It was always clear that at least some of Nick Funetes’ traffic has been the result of bots. The only question is how much. Lately I have become more and more suspicious that the answer is “an enormous amount.” But it’s not as though I had any way to tell.
Now, this article on the subject has come out, and it seems pretty persuasive. The author, Colin Wright, cites this report from something called the Network Contagion Research Institute (NCRI).
Wright states:
The report’s most shocking finding is just how wildly Fuentes’s engagement numbers differ from those of other political influencers. NCRI compared the first 30 minutes of engagement on 20 of his recent posts with those from four major online figures—Elon Musk, Hasan Piker, Steven “Destiny” Bonnell, and Ian Carroll. Incredibly, Fuentes outperformed all of them in early retweets, including Musk, whose follower count is over 200 times higher.
None of this makes sense if the engagement is organic. According to NCRI’s report, this is explained by the fact that 61 percent of Fuentes’s early retweets come from accounts that repeatedly retweeted several of his posts within the same 30-minute window. This is not what you’d expect if these were random users scrolling their feeds. Rather, these accounts appear to be waiting for Fuentes to post so they could amplify his content almost instantly.
When NCRI dug into who these accounts actually were, 92 percent were completely anonymous. … Many openly identified as “Groypers,” members of Fuentes’s online fan base, and their feeds consisted almost entirely of retweets or replies to him. Some even labeled themselves as Fuentes “signal boosters.” These accounts appear to be part of a coordinated network built to push his content as widely and quickly as possible.
NCRI uncovered another major red flag. When they examined Fuentes’s most viral posts—three from before the assassination of Charlie Kirk and three after—it found that nearly half of all retweets came from foreign accounts, heavily concentrated in India, Pakistan, Nigeria, Malaysia, and Indonesia. These regions are known hubs for low-cost engagement farms.
Crucially, Fuentes is not merely a passive beneficiary of this manipulation—he actively coordinates it. NCRI shows that he routinely gives his viewers direct instructions during live broadcasts to retweet his content, often just seconds after posting a link. This is meant to trigger the early spike in engagement that algorithms reward, a tactic that may violate X’s own rules against coordinated inauthentic activity.
And the effects of this manufactured engagement didn’t stay online. They spilled into mainstream news coverage. …
The media believed it was responding to a real political shift. It wasn’t. It was responding to a manipulated signal created by anonymous amplification networks and foreign engagement farms. Even TPUSA’s own social-media replies showed growing Groyper infiltration as Fuentes tried to capitalize on the vacuum left by Kirk’s death.
This is very much in line with recent revelations about the foreign origins of many social media accounts from supposed American patriots and America-firsters who are posting from places like Pakistan. That’s not to say that there are no real Fuentes supporters (“groypers”), but they are almost certainly far less numerous than one might originally have thought.
One result of all of this is to demoralize the right and also make it appear every bit as bigoted and moronic as the left says it is. As for Fuentes himself, aside from fame and money, what are his goals and who is backing him?

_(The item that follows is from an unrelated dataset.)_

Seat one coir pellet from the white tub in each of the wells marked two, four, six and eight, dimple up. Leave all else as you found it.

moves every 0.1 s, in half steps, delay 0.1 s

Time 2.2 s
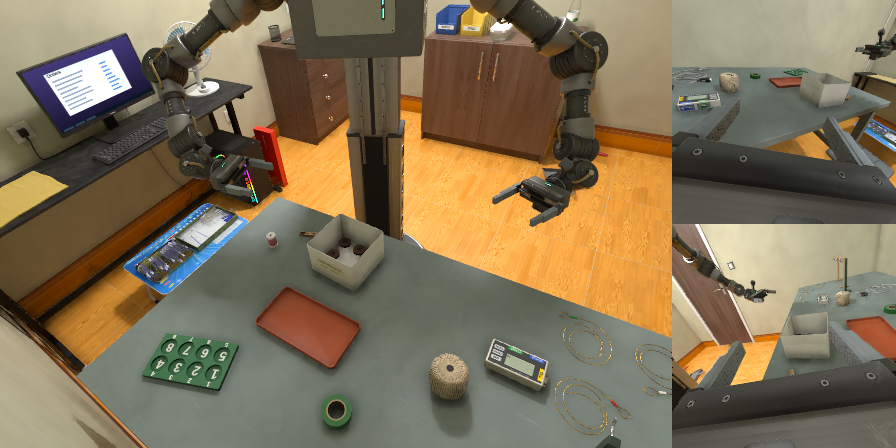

The are other related internet phenomena on the so-called “woke right” (often rabidly anti-Semitic and heavily conspiracy-theory oriented) such as Candace Owens. Are they the beneficiaries of a similar process as that which has made Fuentes famous? I think so, but probably to a lesser extent because prior to Owens’ going off into her current fringe/cringe content, she did seem to have a more conventional following on more conventional platforms.
The same is true of Tucker Carlson to an even greater extent; during his Fox News years he was a popular and at least somewhat mainstream figure on the right. A fair amount of his current traffic is almost certainly a carryover from that. But how much?
Almost since its beginning, the internet has been a place where deception is easier than in the non-virtual world. We’ve had trolling, bot farms, catfishing, phishing, sock puppets, and more recently the spread of AI, and now fake internet phenoms such as Fuentes. No wonder he’s smirking.